- Born: June 26, 1987 (age 39) Harrisburg, Pennsylvania, U.S.
- Occupation: Model
- Title: Miss Wisconsin Teen-USA 2004
- Modeling information
- Height: 5 ft 10.5 in (1.79 m)
- Hair color: Brunette
- Eye color: Blue-green
- Agency: JAG Models (New York); Next Model Management (Paris, Milan); Milk Management (London); Francina Models (Barcelona); Mother Management (St. Louis) (mother agency);

= Myla Dalbesio =

American model, artist, and writer

Myla Grace Dalbesio (born June 26, 1987) is an American model, artist, and writer.

==Career==
===Pageantry and modeling===
On Sept. 20, 2003, 16-year-old Myla Grace Dalbesio of Racine, Wisconsin was crowned Miss Wisconsin Teen USA 2004 in Lake Delton, Wisconsin during her first attempt at the state teen title. Through the pageant she was scouted by Missouri talent agents Jeff and Mary Clarke, who tried to put her in regular-size modeling. She did not place among the 15 semi-finalists in the 2004 Miss Teen-USA pageant on August 6, 2004, in Palm Springs, California.

After being turned away by "straight-size" model agents at a scouting event in St. Louis, Missouri, at age 16, Dalbesio was eventually signed by the Ford Modeling Agency as a plus-size model (size 10), when she came in for a meeting at age 18.

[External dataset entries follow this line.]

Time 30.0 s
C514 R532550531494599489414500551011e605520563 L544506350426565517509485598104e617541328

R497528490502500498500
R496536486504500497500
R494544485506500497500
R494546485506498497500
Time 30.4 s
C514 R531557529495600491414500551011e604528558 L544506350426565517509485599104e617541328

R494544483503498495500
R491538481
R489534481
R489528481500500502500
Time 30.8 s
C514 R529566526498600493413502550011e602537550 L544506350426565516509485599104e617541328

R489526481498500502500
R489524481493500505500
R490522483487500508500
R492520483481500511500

She has appeared in editorials for magazines including LOVE, Purple, Vogue India, Dazed & Confused, Lui, Bon, Oyster, Twin, Viva Moda, Elle France, and Elle Italia.

In December 2014, Dalbesio appeared on the cover of Lady magazine, shot by Daniel Arnold. In April 2015, she was featured on the cover of Tush Magazine, photographed by Armin Morbach, followed by covers for Glamour Iceland, Madame, Lifetsyle, Suited, Feeling, and a self-portrait for P Magazine.

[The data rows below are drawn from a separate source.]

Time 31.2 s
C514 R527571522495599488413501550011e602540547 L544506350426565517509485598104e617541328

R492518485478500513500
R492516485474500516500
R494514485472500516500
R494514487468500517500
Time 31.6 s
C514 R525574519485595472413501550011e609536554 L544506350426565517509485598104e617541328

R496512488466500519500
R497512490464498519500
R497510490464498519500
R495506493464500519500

Dalbesio was selected for Calvin Klein's "Perfectly Fit" underwear campaign in 2014. Her designation as "plus-size" caused some controversy. In an interview with Elle magazine, Dalbesio said although she was larger than previous models used in Klein campaigns, she considers herself "in-between" rather than plus sized.

In 2015, Dalbesio was placed on Models.com's "Hot List", and Maxim magazine's Hot 100 for 2015.

Dalbesio has appeared in campaigns for Intimissimi, H&M, Levis, Abercrombie & Fitch, and Coach.

She was named the face and brand ambassador for Prima Donna Lingerie for years 2016 through 2019. In 2019 she designed an exclusive capsule collection for Prima Donna. The collection included lingerie, swimwear, and sportswear for women with a larger cup size and a streetwear sensibility.

In 2016 Dalbesio photographed herself for a self-portrait story for the first non-nude issue of Playboy.

Dalbesio made her debut in the Sports Illustrated Swimsuit Issue in 2017, and continued to appear in the swimsuit issue for four consecutive years.

===Art===
In 2011, she had three performance art shows, called Homecoming, Homecoming: Sophomore Year, and her Young Money exhibition. Her last performance art piece, titled Young Money, was reviewed favorably by The New York Times.

Dalbesio has exhibited her work internationally, and published two books. The first, Born Rich, was published by Edition Faust in 2013, and the second, Studies of Ecstasy, was published by Melville Brand Design in 2015.

In 2016 Dalbesio curated an all-female art show for the New York-based fair SPRING/BREAK. Titled You Can Call Me Baby, the show featured artists whose work "aimed to reclaim symbols traditionally used to undermine women". The show was lauded by critics, including gaining a glowing review from critic Paddy Johnson.

In the December 2016 Vulture, critic Jerry Saltz included the show in his list of the 10 Best Art Shows of 2016.

Dalbesio's photographs have appeared in magazines such as Playgirl, Playboy, HEARTS, 2003, and P Magazine, the latter of which included both interior and cover appearances.

In 2017 she launched a website called Our Stories, Ourselves with curator Jayne Johnson, which serves as a "non-partisan space for women to share their experiences" in video responses to weekly prompts.

===Writing===
Dalbesio has written short essays for a number of publications including Suited, Twin Magazine and Oyster, and wrote a regular column for Elle.com called "Girl on Girl".

== Personal life==
Dalbesio identifies as a feminist. She married Nathan Hageman in 2018.